Here are a couple of observations on the nature of writing for performance.
MOZART:
Some years ago, I found myself taking a summer course in playwriting from noted playwright Allen Partridge. I was toiling away on what was to become Diving In. We students would turn in our pages each day, and receive his teacherly criticism the next day.
One day, Partridge handed back my pages and he had written in red ink on the top page "Too many notes, Wolfgang!" It was the only note. I queried him and he responded "Watch Amadeus." So I did. Near the beginning of the film, Emperor Joseph II give Mozart some helpful advice:
"My dear young man, don't take it too hard. Your work is ingenious. It's quality work. And there are simply too many notes, that's all. Just cut a few and it will be perfect."So I took this up with Partridge, and received the best piece of writing advice I've ever been given. Essentially, why use a paragraph when a well wrought phrase would accomplish the same thing? Economy of word leads to greater emotional impact.
The analogy is a bit off, because one should strive to write like Mozart. In Mozart's work, every note is in its proper place. There is nothing superfluous. Or as Mozart retorts to the Emporer:
"Which few did you have in mind, Majesty?"Of course, he was Wolfgang Amadeus Mozart, and I was just a snot-nosed young playwright. Indeed, Diving In had a few too many "notes." It's a lesson I'm still learning.
BEETHOVEN:
The way I learned it, when Beethoven went deaf, his music went nuts. Musicians complained about the difficulty of performing his music. The notes were too high, too difficult to reach; his passages were far too complex to play with human hands. And yet, the music is beautiful, challenging and nuanced.
Well, I try to write like Beethoven.
Oh, I don't get too ridiculous with the demands I put on a performer. I don't expect them to sprout wings or bleed tapioca pudding.
However, I may write a character who makes an emotional turn "on a dime." I have a certain fondness for repetition in monologues that makes them difficult to memorize. I may even force a performer to say words and relate experiences that are horrible, embarrassing, disgusting, etc. It's only because I respect actors enough to bring my "A" game as a writer.
Mamet does this. Read Oleanna sometime. It's perhaps the most infuriating piece of dramatic literature that I've ever thrown across the room (several times.) The more I read it, the more I grow to appreciate it. It's compelling, subtle, nuanced.
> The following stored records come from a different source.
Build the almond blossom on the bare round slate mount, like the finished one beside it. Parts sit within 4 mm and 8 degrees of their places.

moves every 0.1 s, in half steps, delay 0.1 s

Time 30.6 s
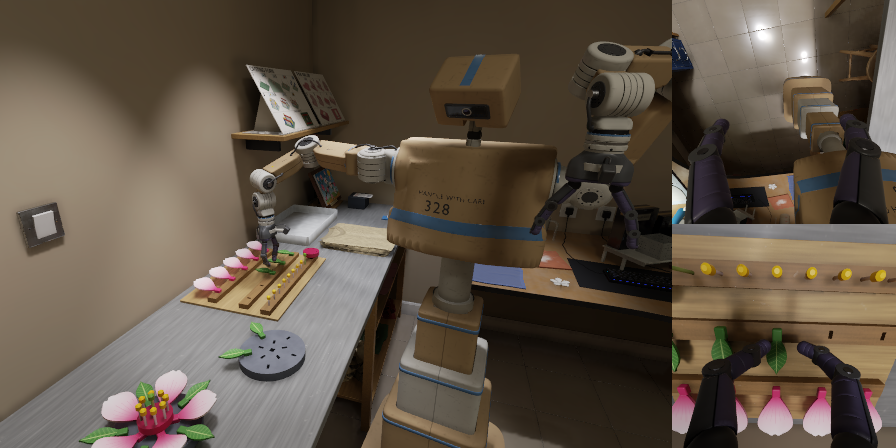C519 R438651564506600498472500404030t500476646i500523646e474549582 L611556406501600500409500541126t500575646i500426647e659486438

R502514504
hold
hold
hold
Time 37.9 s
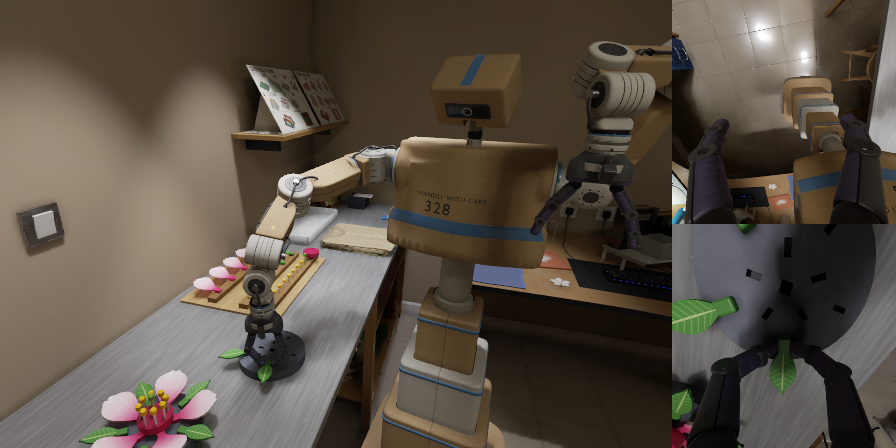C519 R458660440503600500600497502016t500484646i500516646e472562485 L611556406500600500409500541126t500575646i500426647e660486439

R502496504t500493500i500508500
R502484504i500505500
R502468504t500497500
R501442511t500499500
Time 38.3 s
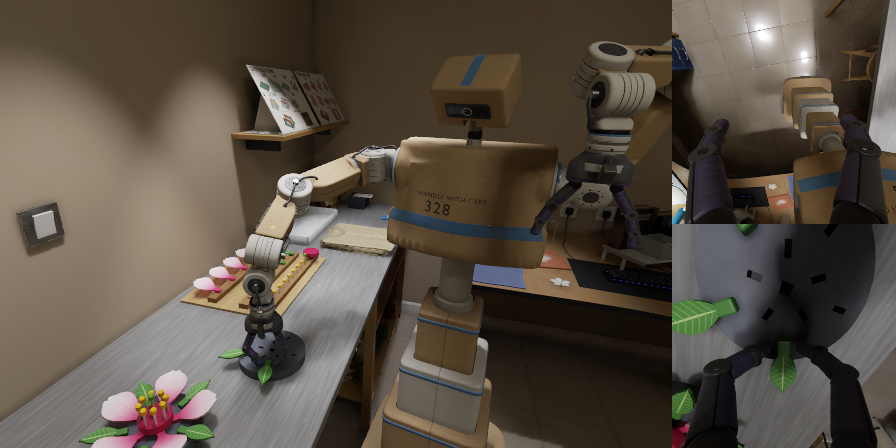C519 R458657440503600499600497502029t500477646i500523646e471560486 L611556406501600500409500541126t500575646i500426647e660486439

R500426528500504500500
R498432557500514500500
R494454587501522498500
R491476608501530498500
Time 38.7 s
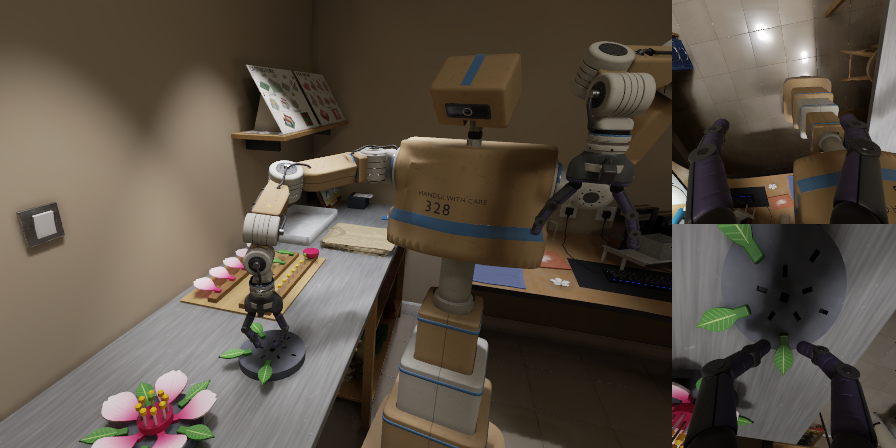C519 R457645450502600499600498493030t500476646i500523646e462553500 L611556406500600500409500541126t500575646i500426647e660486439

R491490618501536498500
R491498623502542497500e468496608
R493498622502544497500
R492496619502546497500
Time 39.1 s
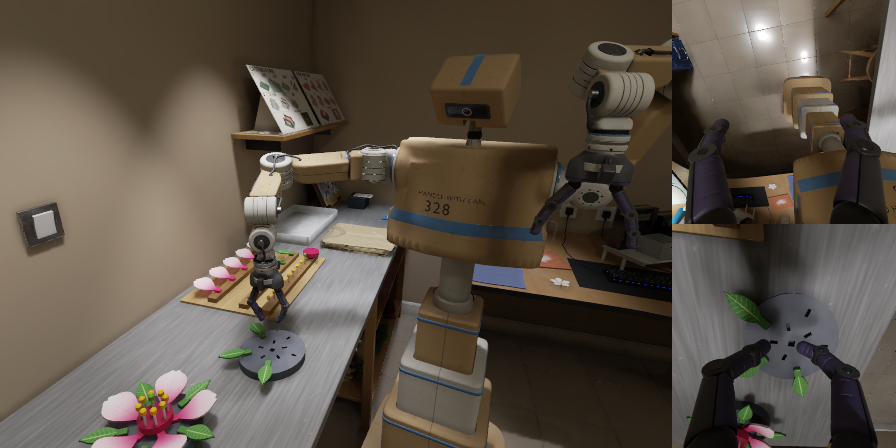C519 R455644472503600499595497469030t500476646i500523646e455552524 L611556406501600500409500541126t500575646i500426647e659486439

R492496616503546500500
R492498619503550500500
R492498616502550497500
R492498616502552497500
It's also two actors with their asses glued to furniture blathering on and on in a repetitious verbal tennis match. On the surface, nothing really seems to happen. I had the good fortune to direct the final scene of the play for an acting class, and I really began to get it: The slow burn, the psychological chess match.
I do try to write like Beethoven and write like Mozart. Because if I'm not going to really put forth the effort, what's the damn point?